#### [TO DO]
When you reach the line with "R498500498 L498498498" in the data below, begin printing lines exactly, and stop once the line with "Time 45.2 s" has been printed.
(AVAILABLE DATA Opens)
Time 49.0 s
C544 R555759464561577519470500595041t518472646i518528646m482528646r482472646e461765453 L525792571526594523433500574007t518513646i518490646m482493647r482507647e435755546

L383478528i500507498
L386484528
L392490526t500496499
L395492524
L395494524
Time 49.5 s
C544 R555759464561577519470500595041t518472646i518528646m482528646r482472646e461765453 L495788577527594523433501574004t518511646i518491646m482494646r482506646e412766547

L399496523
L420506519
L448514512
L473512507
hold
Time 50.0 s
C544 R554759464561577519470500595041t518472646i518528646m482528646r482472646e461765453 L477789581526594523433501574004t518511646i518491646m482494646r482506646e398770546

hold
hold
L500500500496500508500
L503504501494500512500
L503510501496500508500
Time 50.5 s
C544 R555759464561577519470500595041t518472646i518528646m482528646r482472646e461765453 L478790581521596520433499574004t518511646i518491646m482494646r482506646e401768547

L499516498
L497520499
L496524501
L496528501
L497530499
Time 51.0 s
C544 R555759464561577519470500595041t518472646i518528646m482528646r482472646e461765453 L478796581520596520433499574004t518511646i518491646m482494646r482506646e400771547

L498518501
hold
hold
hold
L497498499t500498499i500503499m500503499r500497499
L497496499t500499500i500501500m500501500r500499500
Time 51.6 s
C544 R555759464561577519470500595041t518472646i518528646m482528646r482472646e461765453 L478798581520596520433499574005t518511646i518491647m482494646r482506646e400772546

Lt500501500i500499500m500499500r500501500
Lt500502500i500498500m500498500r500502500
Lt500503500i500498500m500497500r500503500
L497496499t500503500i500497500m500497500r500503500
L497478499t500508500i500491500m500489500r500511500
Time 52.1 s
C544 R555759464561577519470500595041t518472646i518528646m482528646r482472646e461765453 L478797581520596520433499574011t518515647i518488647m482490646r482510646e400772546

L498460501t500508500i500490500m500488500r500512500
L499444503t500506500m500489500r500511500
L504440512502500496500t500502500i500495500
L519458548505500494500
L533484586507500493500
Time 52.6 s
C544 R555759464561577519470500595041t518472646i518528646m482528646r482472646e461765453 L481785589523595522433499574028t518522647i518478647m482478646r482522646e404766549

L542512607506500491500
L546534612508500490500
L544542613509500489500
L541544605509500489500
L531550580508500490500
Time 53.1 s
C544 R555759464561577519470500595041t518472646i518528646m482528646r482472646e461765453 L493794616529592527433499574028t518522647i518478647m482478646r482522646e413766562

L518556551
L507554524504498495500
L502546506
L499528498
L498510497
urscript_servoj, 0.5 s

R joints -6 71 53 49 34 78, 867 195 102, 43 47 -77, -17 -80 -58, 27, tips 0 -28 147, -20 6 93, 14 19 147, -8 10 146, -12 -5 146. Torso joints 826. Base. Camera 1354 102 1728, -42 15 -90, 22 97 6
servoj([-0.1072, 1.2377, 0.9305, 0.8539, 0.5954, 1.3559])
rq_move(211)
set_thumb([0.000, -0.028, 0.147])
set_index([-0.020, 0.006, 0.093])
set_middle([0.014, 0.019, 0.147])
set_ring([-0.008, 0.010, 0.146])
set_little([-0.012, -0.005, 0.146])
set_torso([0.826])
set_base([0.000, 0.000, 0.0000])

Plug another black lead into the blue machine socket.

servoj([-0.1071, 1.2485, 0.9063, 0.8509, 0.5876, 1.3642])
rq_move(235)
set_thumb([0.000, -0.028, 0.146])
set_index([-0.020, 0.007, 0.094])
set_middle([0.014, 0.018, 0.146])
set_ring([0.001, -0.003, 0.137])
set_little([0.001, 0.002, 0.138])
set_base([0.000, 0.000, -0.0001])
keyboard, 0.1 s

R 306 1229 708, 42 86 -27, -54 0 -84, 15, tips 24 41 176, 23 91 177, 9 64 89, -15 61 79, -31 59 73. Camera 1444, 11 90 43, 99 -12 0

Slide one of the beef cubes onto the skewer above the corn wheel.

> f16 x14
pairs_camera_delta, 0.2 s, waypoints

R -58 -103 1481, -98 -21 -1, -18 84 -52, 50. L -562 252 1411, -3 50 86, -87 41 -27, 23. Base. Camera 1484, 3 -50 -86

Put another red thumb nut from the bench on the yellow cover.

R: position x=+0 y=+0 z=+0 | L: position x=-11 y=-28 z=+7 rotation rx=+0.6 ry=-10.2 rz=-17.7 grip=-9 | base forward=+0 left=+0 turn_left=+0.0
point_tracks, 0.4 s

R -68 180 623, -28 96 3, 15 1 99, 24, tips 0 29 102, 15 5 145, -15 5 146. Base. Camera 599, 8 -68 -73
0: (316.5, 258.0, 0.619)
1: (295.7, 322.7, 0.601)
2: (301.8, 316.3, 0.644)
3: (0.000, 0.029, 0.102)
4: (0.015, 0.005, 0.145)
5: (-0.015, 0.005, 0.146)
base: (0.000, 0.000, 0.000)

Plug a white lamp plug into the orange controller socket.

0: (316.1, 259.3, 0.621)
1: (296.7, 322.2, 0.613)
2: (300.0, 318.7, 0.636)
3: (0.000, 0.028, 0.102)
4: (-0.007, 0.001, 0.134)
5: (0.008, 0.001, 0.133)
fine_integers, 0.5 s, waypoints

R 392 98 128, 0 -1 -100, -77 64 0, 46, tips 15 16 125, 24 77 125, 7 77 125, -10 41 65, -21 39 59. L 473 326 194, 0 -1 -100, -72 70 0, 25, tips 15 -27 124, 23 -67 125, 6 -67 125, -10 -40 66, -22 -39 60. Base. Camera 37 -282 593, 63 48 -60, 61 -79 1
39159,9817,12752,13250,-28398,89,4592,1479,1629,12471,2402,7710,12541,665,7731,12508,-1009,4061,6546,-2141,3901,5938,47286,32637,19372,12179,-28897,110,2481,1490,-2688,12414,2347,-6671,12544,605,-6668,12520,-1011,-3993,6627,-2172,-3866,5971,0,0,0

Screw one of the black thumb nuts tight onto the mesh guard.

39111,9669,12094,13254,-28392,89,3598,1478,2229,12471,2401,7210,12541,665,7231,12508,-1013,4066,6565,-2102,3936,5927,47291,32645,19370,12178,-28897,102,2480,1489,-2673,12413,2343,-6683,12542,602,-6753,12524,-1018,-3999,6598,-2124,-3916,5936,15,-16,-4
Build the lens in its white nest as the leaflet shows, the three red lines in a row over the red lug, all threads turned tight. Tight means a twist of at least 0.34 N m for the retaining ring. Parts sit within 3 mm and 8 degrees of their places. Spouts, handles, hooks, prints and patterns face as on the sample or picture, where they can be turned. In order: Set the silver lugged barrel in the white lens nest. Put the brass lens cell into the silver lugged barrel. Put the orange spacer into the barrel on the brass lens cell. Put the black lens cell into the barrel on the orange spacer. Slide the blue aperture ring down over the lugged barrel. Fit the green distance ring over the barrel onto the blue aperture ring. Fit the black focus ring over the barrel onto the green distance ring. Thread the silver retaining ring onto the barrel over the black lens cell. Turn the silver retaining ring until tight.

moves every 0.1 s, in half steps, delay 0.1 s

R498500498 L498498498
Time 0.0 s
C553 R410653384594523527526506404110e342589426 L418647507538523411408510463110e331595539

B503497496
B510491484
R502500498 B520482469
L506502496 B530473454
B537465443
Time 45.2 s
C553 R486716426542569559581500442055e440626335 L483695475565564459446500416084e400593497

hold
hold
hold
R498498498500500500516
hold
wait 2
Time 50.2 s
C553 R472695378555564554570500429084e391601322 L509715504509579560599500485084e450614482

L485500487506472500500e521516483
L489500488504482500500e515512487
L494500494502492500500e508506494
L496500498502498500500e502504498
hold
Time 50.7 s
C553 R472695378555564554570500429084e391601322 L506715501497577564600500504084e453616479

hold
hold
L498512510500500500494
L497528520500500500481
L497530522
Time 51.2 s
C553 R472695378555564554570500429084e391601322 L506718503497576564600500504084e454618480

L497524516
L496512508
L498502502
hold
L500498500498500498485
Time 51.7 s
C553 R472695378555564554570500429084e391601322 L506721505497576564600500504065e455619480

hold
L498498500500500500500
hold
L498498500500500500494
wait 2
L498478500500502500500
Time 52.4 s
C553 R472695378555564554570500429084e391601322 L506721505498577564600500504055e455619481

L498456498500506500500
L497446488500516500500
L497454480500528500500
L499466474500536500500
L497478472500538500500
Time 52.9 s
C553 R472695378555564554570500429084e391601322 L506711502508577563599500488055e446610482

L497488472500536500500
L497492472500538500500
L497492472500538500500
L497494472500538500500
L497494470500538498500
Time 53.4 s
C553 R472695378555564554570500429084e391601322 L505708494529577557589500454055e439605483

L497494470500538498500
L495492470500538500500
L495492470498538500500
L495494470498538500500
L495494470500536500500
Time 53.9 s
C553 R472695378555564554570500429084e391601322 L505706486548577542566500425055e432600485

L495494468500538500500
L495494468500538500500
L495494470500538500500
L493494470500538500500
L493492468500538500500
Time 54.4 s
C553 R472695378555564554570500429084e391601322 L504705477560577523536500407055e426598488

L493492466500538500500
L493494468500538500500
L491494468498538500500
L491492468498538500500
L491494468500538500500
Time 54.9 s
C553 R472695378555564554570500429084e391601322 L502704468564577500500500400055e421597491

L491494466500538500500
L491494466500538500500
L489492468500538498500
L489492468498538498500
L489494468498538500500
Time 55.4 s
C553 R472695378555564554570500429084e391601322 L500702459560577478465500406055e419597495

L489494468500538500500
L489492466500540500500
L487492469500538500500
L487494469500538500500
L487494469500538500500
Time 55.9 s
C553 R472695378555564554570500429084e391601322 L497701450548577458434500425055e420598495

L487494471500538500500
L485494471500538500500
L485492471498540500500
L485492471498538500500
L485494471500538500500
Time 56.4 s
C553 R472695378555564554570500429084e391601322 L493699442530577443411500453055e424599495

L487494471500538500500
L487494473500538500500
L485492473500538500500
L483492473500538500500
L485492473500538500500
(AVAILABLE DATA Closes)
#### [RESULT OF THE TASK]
R498500498 L498498498
Time 0.0 s
C553 R410653384594523527526506404110e342589426 L418647507538523411408510463110e331595539

B503497496
B510491484
R502500498 B520482469
L506502496 B530473454
B537465443
Time 45.2 s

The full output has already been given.